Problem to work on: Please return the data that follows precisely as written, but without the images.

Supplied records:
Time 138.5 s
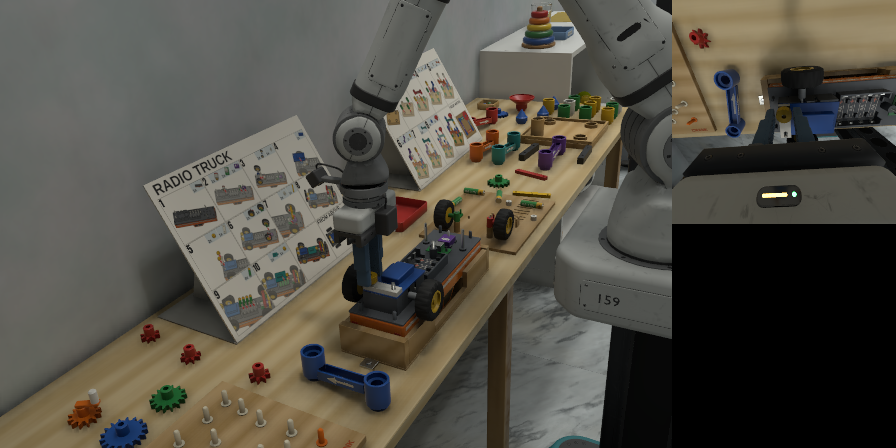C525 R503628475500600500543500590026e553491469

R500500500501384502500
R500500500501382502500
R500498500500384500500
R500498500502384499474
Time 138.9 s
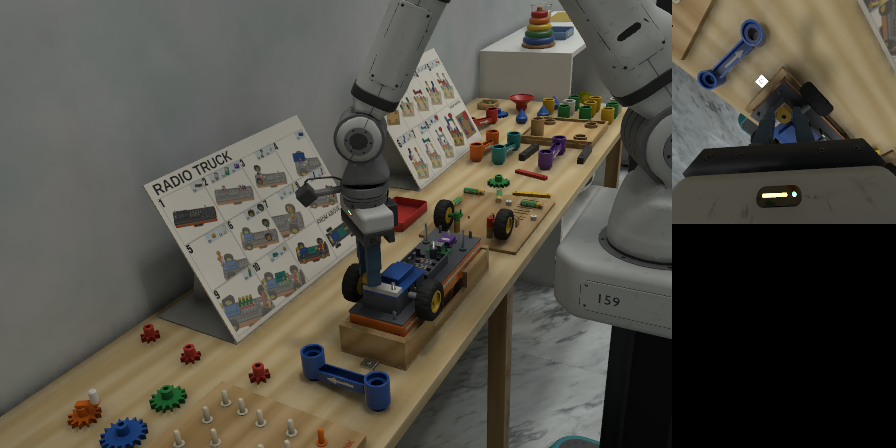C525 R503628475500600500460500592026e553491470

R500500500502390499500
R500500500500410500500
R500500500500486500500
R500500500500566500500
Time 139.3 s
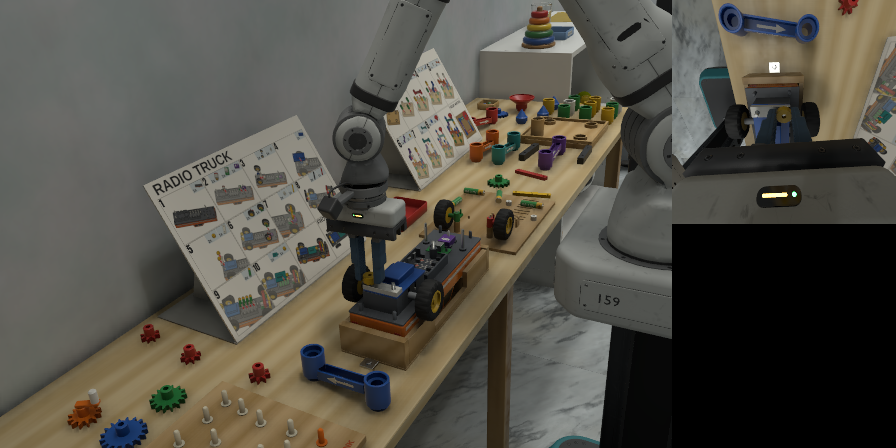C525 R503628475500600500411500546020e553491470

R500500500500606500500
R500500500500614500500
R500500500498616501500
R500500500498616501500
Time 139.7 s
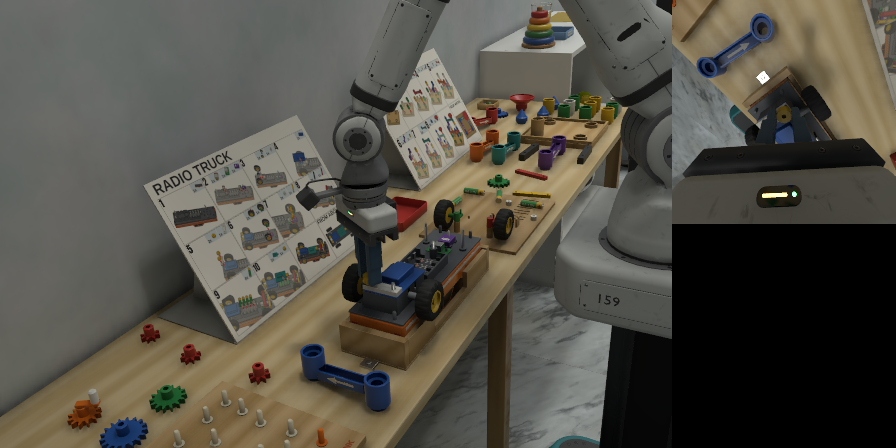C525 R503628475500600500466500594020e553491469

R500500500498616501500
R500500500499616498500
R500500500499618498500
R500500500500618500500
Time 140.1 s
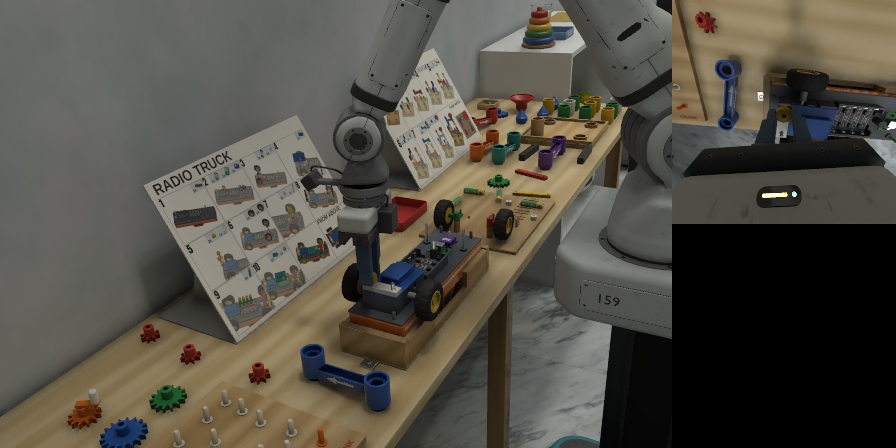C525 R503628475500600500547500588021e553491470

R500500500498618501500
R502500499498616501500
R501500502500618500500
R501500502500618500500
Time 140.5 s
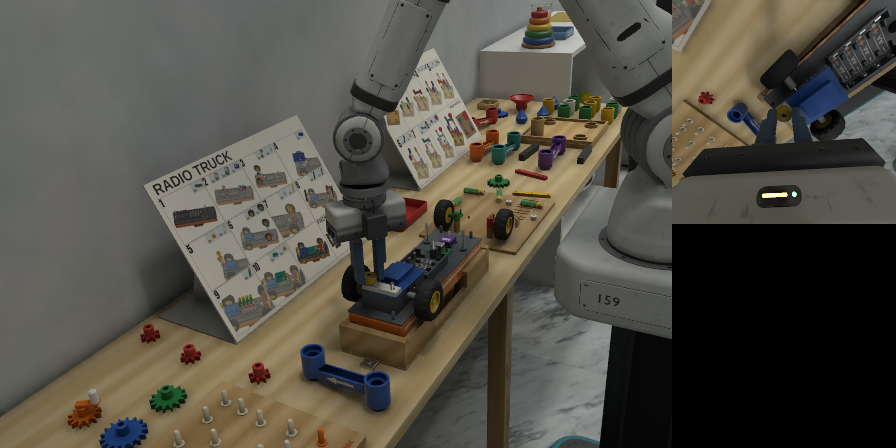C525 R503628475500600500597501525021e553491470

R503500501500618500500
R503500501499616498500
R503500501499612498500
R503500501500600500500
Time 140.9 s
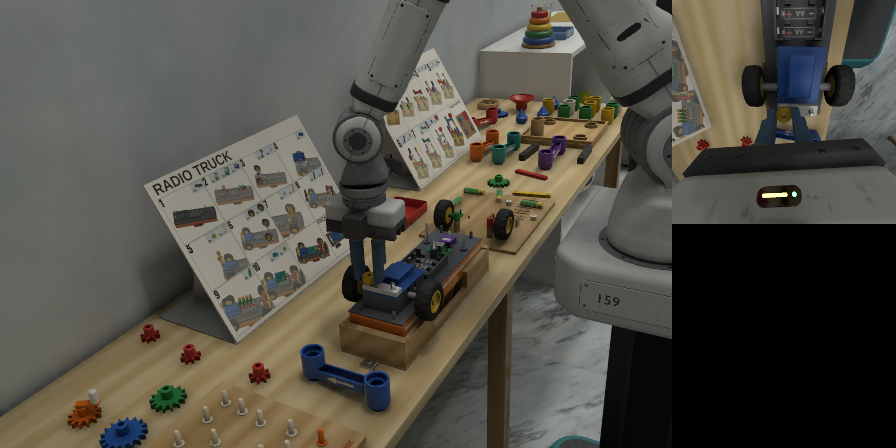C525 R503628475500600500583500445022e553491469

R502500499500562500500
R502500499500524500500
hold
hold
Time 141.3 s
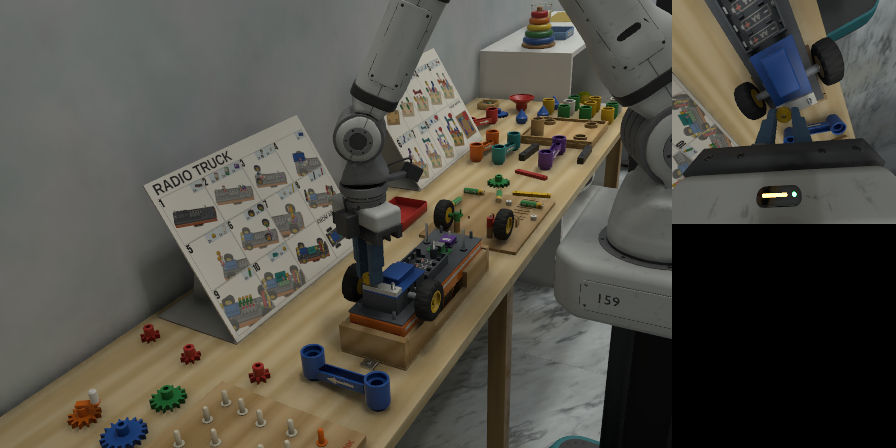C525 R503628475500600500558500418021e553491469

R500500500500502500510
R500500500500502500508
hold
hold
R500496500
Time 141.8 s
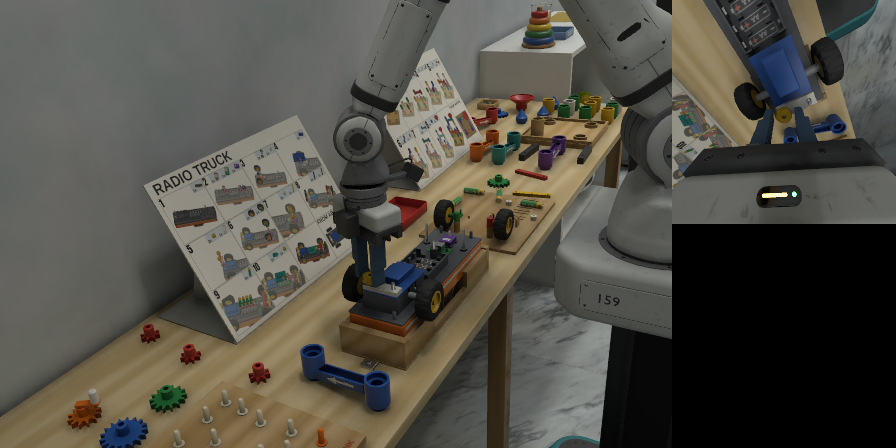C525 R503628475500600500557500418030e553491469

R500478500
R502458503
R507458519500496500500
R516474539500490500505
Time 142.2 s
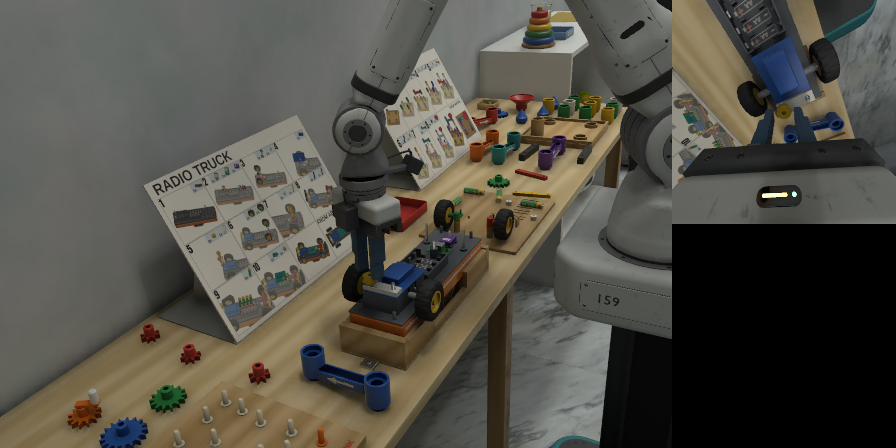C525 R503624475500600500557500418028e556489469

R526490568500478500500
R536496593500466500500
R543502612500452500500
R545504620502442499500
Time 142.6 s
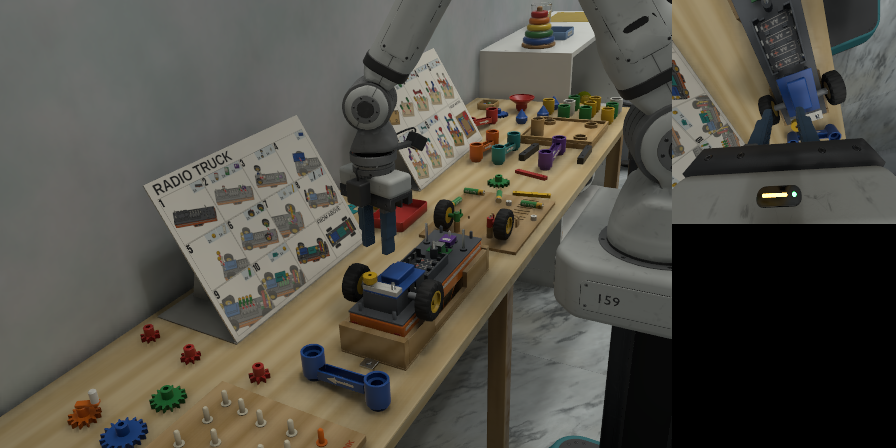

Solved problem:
Time 138.5 s
C525 R503628475500600500543500590026e553491469

R500500500501384502500
R500500500501382502500
R500498500500384500500
R500498500502384499474
Time 138.9 s
C525 R503628475500600500460500592026e553491470

R500500500502390499500
R500500500500410500500
R500500500500486500500
R500500500500566500500
Time 139.3 s
C525 R503628475500600500411500546020e553491470

R500500500500606500500
R500500500500614500500
R500500500498616501500
R500500500498616501500
Time 139.7 s
C525 R503628475500600500466500594020e553491469

R500500500498616501500
R500500500499616498500
R500500500499618498500
R500500500500618500500
Time 140.1 s
C525 R503628475500600500547500588021e553491470

R500500500498618501500
R502500499498616501500
R501500502500618500500
R501500502500618500500
Time 140.5 s
C525 R503628475500600500597501525021e553491470

R503500501500618500500
R503500501499616498500
R503500501499612498500
R503500501500600500500
Time 140.9 s
C525 R503628475500600500583500445022e553491469

R502500499500562500500
R502500499500524500500
hold
hold
Time 141.3 s
C525 R503628475500600500558500418021e553491469

R500500500500502500510
R500500500500502500508
hold
hold
R500496500
Time 141.8 s
C525 R503628475500600500557500418030e553491469

R500478500
R502458503
R507458519500496500500
R516474539500490500505
Time 142.2 s
C525 R503624475500600500557500418028e556489469

R526490568500478500500
R536496593500466500500
R543502612500452500500
R545504620502442499500
Time 142.6 s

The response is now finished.